My first solo record for Elektra which was called Alchemy, was a record of very melodic pop - for the most part it avoided the brash colors and forcefulness such as evidenced on some of the first Television record. It was retrospective, sentimental and verging on pretty. Having left Television, this was done on purpose, to show a different palette. Now, after having not made another record in six years, I was in possession of a different kind of force - a violent and dark energy demanding expression, and this new record was meant to convey that kind of energy which was pent-up in my unconscious. I'm not sure that my new friends knew quite what to make of it. I was a pretty hard taskmaster, and sometimes I wanted to cry because I was unable to convey that magical violent masterful force which I wanted from them. These Swedish musicians were complete sweethearts, and I wanted cutthroat Exile on Main Street Murderers. But we did the best we could.

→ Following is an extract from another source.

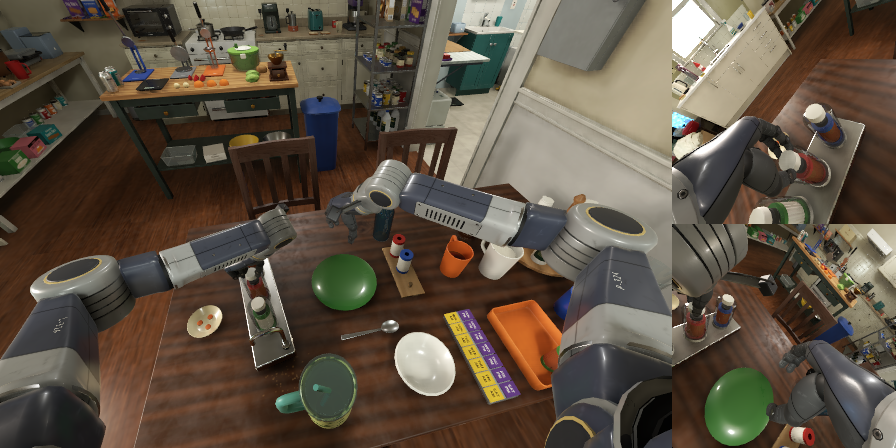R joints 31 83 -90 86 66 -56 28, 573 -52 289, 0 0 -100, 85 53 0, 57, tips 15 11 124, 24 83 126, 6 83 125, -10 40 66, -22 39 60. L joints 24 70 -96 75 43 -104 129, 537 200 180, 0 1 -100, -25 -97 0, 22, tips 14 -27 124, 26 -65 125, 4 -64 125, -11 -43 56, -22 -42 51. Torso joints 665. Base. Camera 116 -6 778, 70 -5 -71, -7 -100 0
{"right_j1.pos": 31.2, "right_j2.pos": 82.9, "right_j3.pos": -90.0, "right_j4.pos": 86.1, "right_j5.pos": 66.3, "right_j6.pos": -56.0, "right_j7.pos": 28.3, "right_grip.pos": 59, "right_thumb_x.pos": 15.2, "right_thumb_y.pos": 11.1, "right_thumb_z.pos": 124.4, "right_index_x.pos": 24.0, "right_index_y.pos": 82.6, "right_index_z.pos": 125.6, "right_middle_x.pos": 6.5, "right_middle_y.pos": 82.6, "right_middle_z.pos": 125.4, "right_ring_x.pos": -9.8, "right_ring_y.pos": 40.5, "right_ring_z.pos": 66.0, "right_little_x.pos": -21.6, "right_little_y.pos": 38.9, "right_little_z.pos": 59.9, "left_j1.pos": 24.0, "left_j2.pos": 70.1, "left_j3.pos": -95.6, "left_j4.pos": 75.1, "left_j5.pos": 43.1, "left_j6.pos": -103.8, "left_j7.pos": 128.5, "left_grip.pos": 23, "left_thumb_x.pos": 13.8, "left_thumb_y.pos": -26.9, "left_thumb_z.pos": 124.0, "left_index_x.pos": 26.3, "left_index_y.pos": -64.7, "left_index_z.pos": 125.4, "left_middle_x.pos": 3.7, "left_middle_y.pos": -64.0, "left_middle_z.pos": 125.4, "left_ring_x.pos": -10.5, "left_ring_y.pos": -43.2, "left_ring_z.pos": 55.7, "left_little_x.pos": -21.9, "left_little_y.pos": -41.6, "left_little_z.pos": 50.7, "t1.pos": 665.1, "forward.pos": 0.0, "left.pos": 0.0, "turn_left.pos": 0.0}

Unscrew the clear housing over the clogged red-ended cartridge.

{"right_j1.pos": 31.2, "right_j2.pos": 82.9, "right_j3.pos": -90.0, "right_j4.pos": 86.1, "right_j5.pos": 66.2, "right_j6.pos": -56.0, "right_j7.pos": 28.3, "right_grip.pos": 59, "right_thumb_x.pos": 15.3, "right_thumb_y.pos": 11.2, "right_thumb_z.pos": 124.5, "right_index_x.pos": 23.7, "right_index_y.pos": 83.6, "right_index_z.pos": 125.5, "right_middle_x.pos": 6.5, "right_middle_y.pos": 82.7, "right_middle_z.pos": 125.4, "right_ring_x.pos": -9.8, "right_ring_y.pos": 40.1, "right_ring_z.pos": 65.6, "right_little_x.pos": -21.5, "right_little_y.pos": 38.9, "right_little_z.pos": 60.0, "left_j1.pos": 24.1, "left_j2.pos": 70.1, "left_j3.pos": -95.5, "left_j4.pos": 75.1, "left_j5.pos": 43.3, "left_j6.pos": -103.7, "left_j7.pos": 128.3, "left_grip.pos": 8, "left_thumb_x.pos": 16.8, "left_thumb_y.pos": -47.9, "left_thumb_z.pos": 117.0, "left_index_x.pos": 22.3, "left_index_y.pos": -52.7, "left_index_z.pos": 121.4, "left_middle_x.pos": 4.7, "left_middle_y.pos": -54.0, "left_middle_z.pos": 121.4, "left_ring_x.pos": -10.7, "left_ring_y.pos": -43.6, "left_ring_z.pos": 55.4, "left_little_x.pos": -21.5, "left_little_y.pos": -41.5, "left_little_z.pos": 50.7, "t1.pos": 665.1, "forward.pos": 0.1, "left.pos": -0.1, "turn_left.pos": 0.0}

Some of the things I remember: the crunch of the snow under our feet which were now clad in strange Swedish shoes called Slumcreppers - fur lined shoes with zippers up the front of them. Not very pretty, but cheap, and they actually worked. The smell of frozen air, which would fill with little floating crystals. I was told that up north some of the houses had the doors on the second floor so that when the snow piled up you could still get into the house. We found a sauna. Sitting in it for on hour would warm up the core temperature of the body and then we could go out in the freezing night in our T-shirts for a little while. I remember being told that there are several deaths every year from idiots throwing vodka on the rocks in the saunas and dying of alcoholic poisoning. We didn't try that. We were given chits for free meals in a social center in the middle of town where all the teenagers ate lunch. We made a strange sight, Keith and I - two American rock and roll musicians and a bunch of Swedish artist types. We were real curiosity items, and the questions were endless about why on earth I would want to relocate to Sweden and play with Swedish musicians. The younger Swedish rockers could not understand and it wasn't something I could answer with any degree of confidence - the Swedish musicians and young artists seem to have a love/hate relationship with their own country, and the fact that I was there playing with some of their hometown crowd I think burst the myth for them. You know, like an actor breaking the fourth wall. But there was nothing I could do about it - I've already explained how this came about.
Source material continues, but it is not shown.